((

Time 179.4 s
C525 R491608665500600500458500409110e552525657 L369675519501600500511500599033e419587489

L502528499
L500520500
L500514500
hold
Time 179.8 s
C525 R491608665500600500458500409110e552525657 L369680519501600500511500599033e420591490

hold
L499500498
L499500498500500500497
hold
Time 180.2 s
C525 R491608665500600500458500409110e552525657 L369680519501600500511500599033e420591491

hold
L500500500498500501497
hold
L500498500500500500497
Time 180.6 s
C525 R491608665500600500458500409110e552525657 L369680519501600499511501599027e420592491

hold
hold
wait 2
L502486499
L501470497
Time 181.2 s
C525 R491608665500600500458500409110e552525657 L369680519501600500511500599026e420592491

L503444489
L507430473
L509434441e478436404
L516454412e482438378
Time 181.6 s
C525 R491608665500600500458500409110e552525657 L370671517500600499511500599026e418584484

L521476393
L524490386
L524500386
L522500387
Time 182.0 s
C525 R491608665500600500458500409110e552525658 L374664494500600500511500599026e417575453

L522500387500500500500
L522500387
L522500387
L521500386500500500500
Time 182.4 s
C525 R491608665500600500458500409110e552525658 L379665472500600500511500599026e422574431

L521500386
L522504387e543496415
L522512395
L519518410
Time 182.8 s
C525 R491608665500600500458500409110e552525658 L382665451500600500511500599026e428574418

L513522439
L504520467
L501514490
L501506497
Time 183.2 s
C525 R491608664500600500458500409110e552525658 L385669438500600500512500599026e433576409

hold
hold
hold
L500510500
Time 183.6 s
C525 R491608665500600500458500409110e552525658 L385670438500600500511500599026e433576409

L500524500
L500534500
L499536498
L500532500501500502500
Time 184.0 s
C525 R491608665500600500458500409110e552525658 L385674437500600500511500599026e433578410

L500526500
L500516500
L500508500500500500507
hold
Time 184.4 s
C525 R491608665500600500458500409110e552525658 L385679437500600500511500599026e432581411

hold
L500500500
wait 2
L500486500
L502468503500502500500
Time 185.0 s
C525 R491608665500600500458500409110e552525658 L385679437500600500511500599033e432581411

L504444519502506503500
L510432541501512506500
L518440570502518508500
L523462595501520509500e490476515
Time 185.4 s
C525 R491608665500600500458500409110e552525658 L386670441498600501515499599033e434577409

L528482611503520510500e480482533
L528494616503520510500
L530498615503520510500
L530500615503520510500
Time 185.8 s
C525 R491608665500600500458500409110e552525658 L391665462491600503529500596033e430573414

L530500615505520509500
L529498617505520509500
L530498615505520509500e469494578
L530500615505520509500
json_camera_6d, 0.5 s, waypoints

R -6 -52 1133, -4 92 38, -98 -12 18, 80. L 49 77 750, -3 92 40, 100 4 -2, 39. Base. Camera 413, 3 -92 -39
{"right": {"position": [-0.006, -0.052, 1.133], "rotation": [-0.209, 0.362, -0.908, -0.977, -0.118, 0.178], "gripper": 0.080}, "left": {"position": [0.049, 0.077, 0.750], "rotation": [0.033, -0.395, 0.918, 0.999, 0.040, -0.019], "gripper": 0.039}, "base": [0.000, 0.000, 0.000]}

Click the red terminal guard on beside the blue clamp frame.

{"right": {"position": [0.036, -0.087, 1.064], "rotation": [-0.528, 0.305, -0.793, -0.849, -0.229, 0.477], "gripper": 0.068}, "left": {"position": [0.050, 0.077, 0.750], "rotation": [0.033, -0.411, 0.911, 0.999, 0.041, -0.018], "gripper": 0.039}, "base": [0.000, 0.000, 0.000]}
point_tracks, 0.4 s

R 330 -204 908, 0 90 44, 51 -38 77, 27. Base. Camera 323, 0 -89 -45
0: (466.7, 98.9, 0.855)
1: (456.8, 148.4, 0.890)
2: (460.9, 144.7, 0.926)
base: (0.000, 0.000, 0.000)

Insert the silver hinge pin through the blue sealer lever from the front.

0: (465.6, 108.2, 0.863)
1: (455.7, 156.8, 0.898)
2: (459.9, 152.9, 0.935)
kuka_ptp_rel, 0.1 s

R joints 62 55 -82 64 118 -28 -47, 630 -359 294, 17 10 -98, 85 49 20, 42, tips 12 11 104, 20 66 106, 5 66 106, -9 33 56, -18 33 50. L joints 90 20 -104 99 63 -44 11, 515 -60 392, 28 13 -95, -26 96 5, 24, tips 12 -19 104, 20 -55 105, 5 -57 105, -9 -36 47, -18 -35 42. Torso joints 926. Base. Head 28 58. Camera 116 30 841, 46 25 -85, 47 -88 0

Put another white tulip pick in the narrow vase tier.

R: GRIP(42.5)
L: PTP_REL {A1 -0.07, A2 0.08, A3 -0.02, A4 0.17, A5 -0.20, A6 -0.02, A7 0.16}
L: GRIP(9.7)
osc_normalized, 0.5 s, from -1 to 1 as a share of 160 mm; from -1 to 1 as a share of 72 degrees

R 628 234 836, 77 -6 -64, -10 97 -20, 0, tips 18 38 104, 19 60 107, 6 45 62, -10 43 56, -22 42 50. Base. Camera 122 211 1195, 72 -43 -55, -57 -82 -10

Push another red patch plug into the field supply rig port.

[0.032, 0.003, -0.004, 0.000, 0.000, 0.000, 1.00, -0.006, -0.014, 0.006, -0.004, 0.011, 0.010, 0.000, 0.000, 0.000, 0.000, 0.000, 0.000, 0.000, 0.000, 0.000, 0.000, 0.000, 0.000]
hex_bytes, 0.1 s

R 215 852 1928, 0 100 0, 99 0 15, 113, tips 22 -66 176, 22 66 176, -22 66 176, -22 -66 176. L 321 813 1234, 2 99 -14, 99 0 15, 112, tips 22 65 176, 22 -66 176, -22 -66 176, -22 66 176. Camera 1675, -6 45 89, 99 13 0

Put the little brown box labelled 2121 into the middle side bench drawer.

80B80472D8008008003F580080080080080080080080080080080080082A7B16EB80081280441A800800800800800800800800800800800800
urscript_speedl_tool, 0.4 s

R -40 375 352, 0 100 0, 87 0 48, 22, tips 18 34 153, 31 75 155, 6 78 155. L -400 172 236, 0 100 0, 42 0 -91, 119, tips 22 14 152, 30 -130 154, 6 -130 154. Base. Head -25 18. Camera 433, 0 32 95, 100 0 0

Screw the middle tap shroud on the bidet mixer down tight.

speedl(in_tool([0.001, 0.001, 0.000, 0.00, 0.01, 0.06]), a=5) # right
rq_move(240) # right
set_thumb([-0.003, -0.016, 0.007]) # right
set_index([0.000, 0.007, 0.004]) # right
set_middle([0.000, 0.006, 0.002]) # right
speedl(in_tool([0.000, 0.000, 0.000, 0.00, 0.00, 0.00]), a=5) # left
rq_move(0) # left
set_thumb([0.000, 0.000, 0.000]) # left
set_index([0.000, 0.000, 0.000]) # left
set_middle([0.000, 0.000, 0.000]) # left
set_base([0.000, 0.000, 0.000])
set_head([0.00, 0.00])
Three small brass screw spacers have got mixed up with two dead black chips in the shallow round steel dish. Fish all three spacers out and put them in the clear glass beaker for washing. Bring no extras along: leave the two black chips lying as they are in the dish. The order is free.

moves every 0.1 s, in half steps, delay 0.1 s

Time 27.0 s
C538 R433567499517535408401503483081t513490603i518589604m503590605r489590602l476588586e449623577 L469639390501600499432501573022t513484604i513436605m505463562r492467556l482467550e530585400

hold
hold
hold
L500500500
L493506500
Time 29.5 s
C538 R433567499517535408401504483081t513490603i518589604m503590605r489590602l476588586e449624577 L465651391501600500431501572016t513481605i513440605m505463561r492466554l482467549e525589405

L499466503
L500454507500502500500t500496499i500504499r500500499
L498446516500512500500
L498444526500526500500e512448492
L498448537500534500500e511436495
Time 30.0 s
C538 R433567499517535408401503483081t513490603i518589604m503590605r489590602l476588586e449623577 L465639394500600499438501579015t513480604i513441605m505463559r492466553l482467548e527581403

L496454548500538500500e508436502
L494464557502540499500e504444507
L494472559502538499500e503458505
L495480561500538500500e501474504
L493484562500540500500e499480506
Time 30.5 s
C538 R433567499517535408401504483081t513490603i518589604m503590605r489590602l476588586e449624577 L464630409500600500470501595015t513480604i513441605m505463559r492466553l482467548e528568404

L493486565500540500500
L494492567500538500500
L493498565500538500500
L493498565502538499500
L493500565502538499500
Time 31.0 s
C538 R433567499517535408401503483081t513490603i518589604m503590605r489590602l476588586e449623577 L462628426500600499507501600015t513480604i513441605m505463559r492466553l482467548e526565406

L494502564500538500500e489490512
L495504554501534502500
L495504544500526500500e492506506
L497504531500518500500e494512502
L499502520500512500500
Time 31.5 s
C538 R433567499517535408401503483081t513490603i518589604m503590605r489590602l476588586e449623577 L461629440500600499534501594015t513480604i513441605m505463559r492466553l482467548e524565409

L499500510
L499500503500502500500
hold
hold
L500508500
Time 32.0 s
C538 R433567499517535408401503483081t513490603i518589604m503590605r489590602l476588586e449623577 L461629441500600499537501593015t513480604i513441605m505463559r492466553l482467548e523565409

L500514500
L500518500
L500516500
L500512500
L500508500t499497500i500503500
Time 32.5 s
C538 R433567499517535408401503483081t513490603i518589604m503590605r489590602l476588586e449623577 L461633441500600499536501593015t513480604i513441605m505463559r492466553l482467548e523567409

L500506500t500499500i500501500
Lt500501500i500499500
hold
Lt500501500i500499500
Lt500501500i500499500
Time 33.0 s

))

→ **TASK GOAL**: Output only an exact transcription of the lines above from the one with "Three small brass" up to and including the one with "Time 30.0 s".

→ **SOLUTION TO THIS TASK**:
Three small brass screw spacers have got mixed up with two dead black chips in the shallow round steel dish. Fish all three spacers out and put them in the clear glass beaker for washing. Bring no extras along: leave the two black chips lying as they are in the dish. The order is free.

moves every 0.1 s, in half steps, delay 0.1 s

Time 27.0 s
C538 R433567499517535408401503483081t513490603i518589604m503590605r489590602l476588586e449623577 L469639390501600499432501573022t513484604i513436605m505463562r492467556l482467550e530585400

hold
hold
hold
L500500500
L493506500
Time 29.5 s
C538 R433567499517535408401504483081t513490603i518589604m503590605r489590602l476588586e449624577 L465651391501600500431501572016t513481605i513440605m505463561r492466554l482467549e525589405

L499466503
L500454507500502500500t500496499i500504499r500500499
L498446516500512500500
L498444526500526500500e512448492
L498448537500534500500e511436495
Time 30.0 s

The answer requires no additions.